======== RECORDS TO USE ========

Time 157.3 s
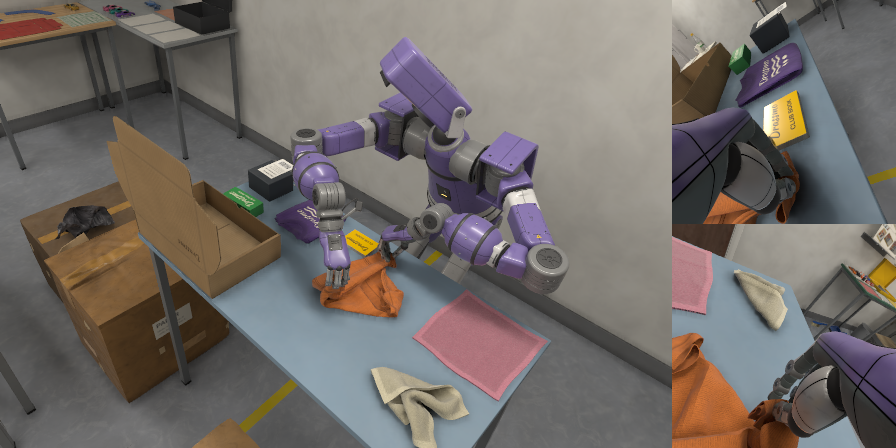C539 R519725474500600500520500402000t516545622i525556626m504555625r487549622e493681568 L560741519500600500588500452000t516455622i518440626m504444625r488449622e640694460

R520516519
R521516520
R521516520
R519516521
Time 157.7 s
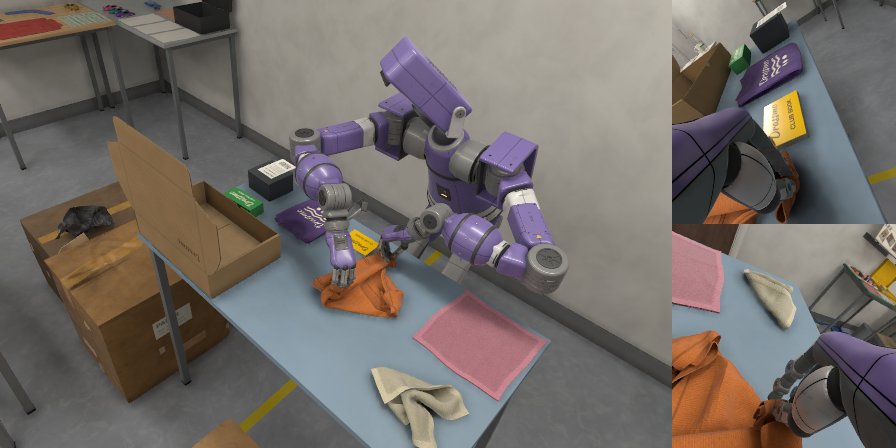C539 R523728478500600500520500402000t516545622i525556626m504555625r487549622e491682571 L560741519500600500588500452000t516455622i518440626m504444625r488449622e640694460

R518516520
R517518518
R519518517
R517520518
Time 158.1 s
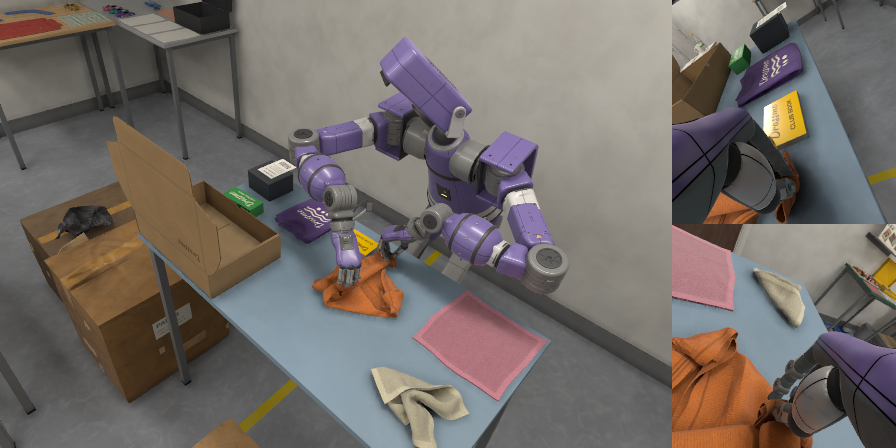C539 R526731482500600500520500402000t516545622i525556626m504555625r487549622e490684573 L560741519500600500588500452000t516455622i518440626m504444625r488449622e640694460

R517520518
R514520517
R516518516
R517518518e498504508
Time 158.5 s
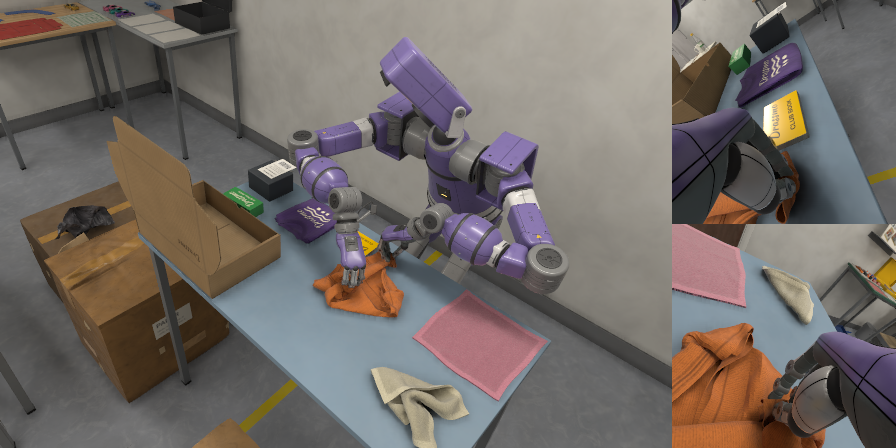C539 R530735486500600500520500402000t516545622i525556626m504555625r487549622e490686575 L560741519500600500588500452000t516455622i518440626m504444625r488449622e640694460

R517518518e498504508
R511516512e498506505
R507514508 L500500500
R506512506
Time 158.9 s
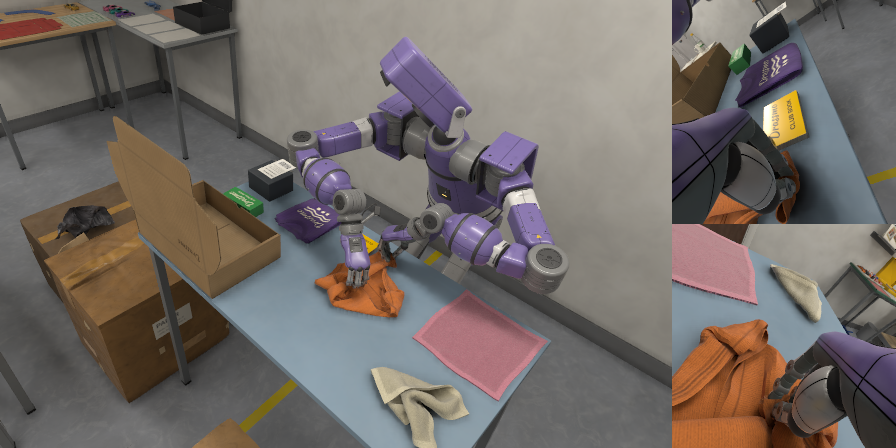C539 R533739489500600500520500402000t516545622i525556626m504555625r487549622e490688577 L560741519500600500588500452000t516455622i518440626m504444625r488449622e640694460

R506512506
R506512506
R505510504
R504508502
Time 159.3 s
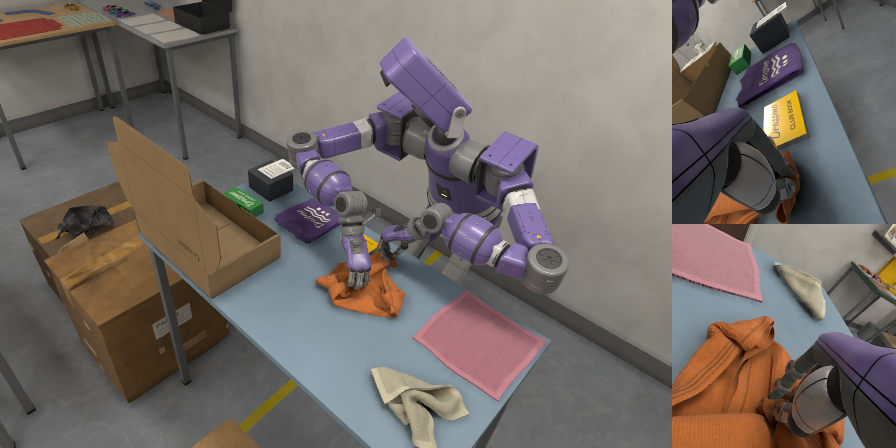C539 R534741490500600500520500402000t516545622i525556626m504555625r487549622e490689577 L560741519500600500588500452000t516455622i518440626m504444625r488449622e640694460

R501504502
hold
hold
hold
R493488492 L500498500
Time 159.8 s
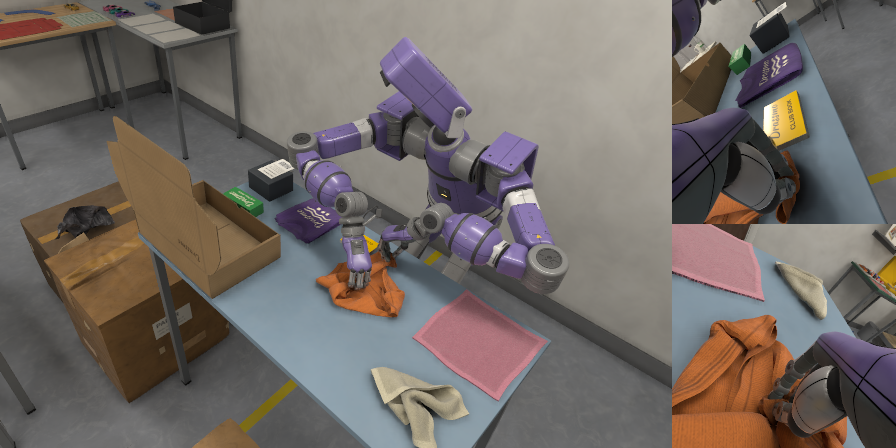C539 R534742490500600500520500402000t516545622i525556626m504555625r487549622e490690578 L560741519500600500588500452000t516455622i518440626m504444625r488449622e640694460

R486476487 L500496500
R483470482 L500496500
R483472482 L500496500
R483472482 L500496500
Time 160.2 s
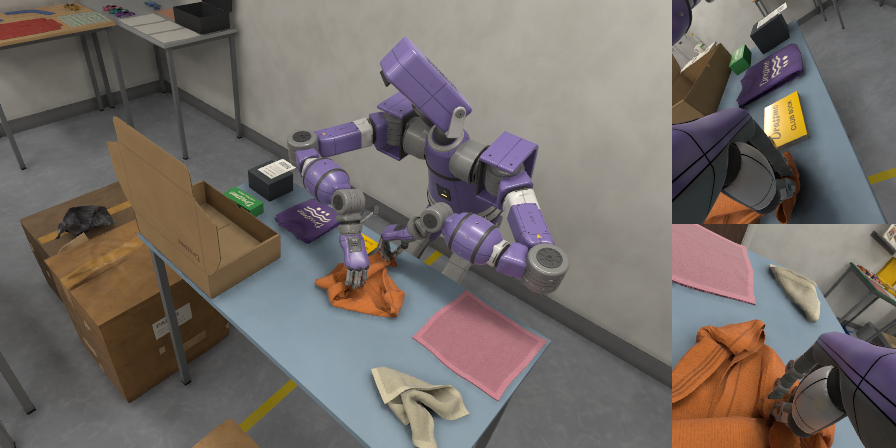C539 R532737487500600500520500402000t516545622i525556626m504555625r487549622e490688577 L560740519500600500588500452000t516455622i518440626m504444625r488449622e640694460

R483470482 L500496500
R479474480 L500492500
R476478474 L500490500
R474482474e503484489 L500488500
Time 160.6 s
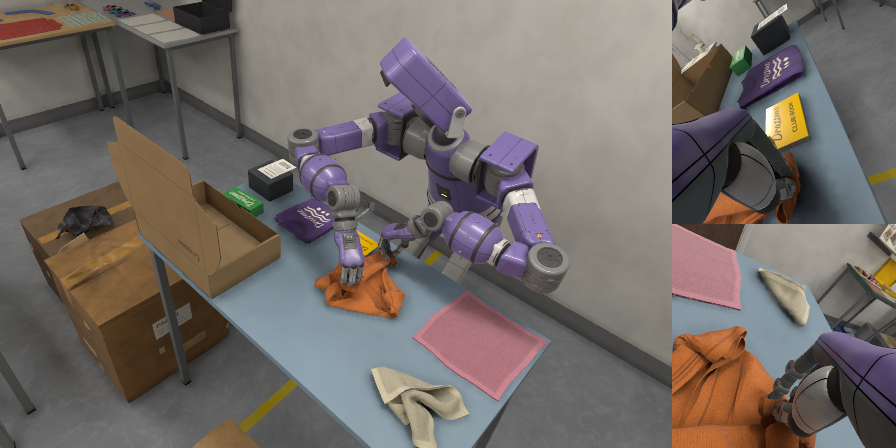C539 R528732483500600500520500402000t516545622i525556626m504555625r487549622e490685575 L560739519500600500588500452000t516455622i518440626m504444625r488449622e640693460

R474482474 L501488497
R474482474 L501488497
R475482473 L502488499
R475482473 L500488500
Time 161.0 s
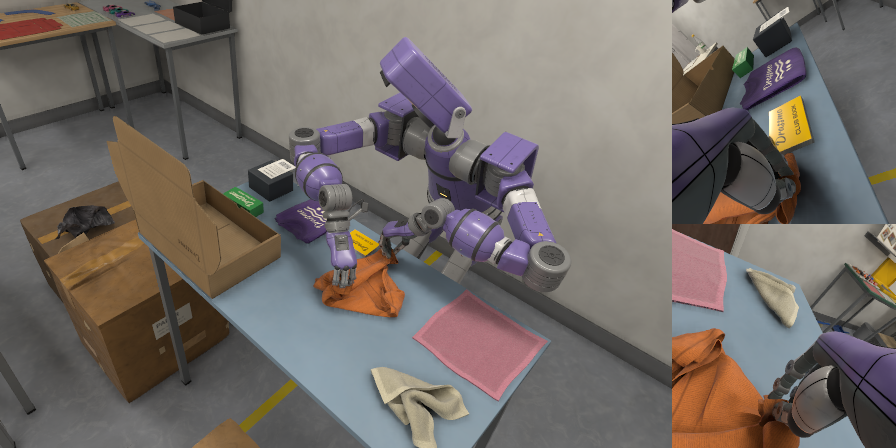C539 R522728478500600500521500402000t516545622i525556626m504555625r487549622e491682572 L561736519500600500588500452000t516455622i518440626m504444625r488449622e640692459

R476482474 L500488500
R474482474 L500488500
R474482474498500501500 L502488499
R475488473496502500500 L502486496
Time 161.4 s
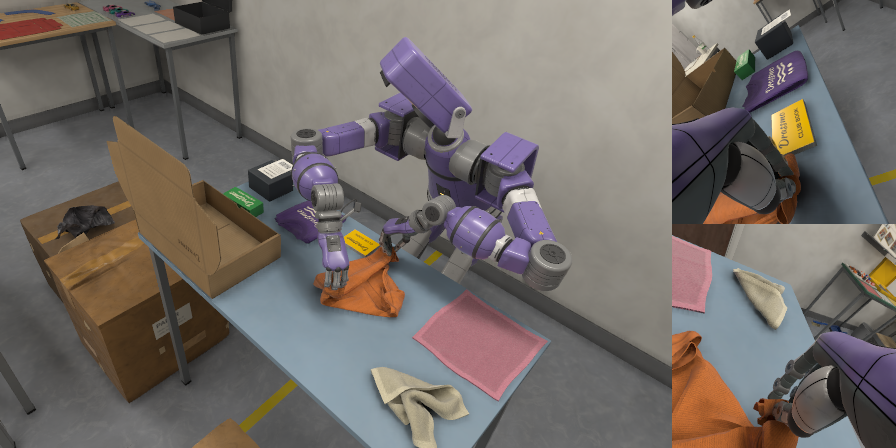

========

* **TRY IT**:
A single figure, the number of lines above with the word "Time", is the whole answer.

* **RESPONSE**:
11